The government and its critics agree that much of the violence can be blamed on corruption related to the drug trade. Since December, three journalists have been murdered in Sinaloa state alone, one of Mexico’s main drug-trafficking areas.

The dialogue stalls, though, on the question of federal, state and municipal officials’ complicity. The opposition, pressed to quantify direct government corruption, says that chronic government inaction amounts to complicity. “Sometimes the government prefers to pay the cost of the controversy rather than deal with the implications of clarifying the crime,” said Adolfo Aguilar Zinser, a political analyst and former reporter. On the other hand, Octavio Campos, the Interior Ministry’s director of information, insists that there has been no willful negligence on the part of the government.

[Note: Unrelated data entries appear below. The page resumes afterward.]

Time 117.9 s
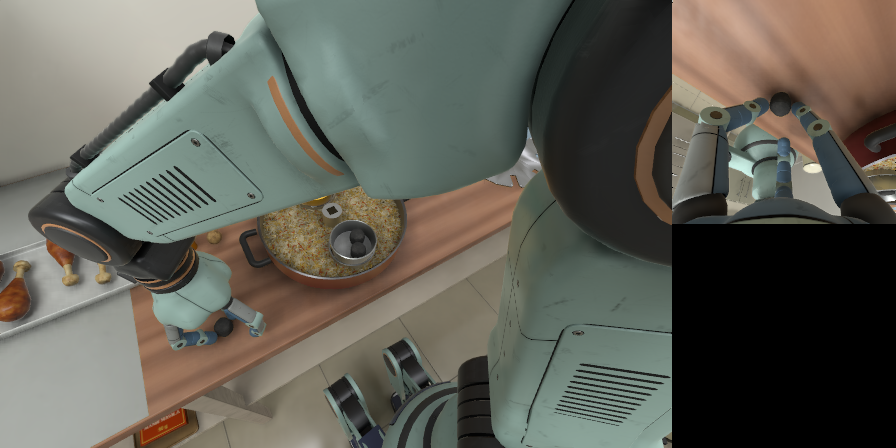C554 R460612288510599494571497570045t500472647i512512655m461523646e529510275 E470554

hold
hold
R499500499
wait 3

Regardless of its role in investigating abuses, it’s clear that the government maintains a number of unfair newspaper and broadcast advantages. It is widely acknowledged that many officials routinely hand cash to journalists who can guarantee favorable coverage. Proceso magazine, a respected left-of-center publication, recently reported that those accredited to follow the campaign of the ruling Institutional Revolutionary Party pocketed $40 to $180 in weekly PRI payments and state-by-state bribes.

In addition, the government holds sway over key media resources. A 1984 law gave it the right to control personnel and labor hours related to satellite technology. And though it has been 14 years since the government last used its 53-year-old monopoly on cheap newsprint to close down a Mexican publication, print reporters say that the threat of suspension still ensures a certain degree of self-censorship.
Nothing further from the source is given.